“Most Published Research Findings Are False—But a Little Replication Goes a Long Way”, Ramal Moonesinghe, Muin J. Khoury, A. Cecile J. W. Janssens (, ; backlinks; similar)⁠:

We examine the positive predictive value (PPV) as a function of the number of statistically-significant findings.

Figure 1 shows the PPV of at least one, two, or three statistically-significant research findings out of ten independent studies as a function of the pre-study odds of a true relationship (R) for statistical powers of 20% and 80%. The lower lines correspond to Ioannidis’ finding and indicate the probability of a true association when >1⁄10 studies shows a statistically-significant result.
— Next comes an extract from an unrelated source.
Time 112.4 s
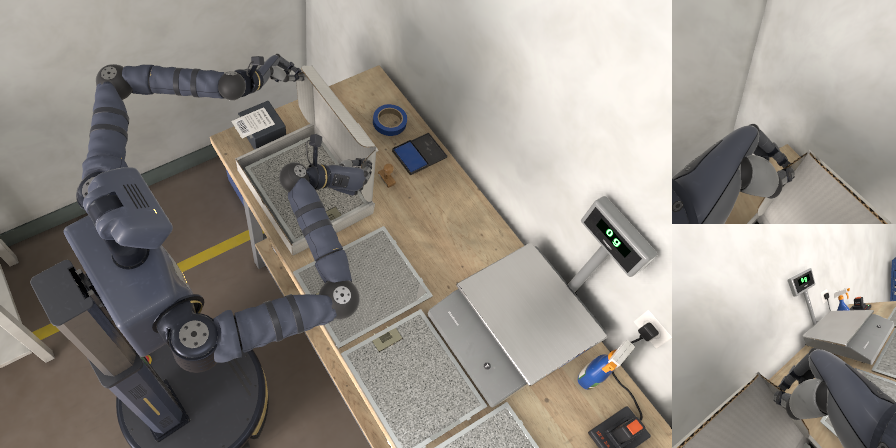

As can be seen, the PPV is substantially higher when more research findings are statistically-significant. Thus, a few positive replications can considerably enhance our confidence that the research findings reflect a true relationship. When R ranged 0.0001–0.01, a higher number of positive studies is required to attain a reasonable PPV. The difference in PPV for power of 80% and power of 20% when at least three studies are positive is higher than when at least one study is positive. Figure 2 gives the PPV for increasing number of positive studies out of 10, 25, and 50 studies for pre-study odds of 0.0001, 0.01, 0.1, and 0.5 for powers of 20% and 80%. When there is at least one positive study (r = 1) and power equal to 80%, as indicated in Ioannidis’ paper, PPV declined ~50% for 50 studies compared to 10 studies for R values between 0.0001 and 0.1. However, PPV increases with increasing number of positive studies and the percentage of positive studies required to achieve a given PPV declines with increasing number of studies. The number of positive studies required to achieve a PPV of at least 70% increased from 8 for 10 studies to 12 for 50 studies when pre-study odds equaled 0.0001, from 5 for 10 studies to eight for 50 studies when pre-study odds equaled 0.01, from three for 10 studies to six for 50 studies when pre-study odds equaled 0.1, and from 2 for 10 studies to 5 for 50 studies when pre-study odds equaled 0.5. The difference in PPV for powers of 80% and 20% declines with increasing number of studies.

…In summary, while we agree with Ioannidis that most research findings are false, we clearly demonstrate that replication of research findings enhances the positive predictive value of research findings being true. While this is not unexpected, it should be encouraging news to researchers in their never-ending pursuit of scientific hypothesis generation and testing. Nevertheless, more methodological work is needed to assess and interpret cumulative evidence of research findings and their biological plausibility. This is especially urgent in the exploding field of genetic associations.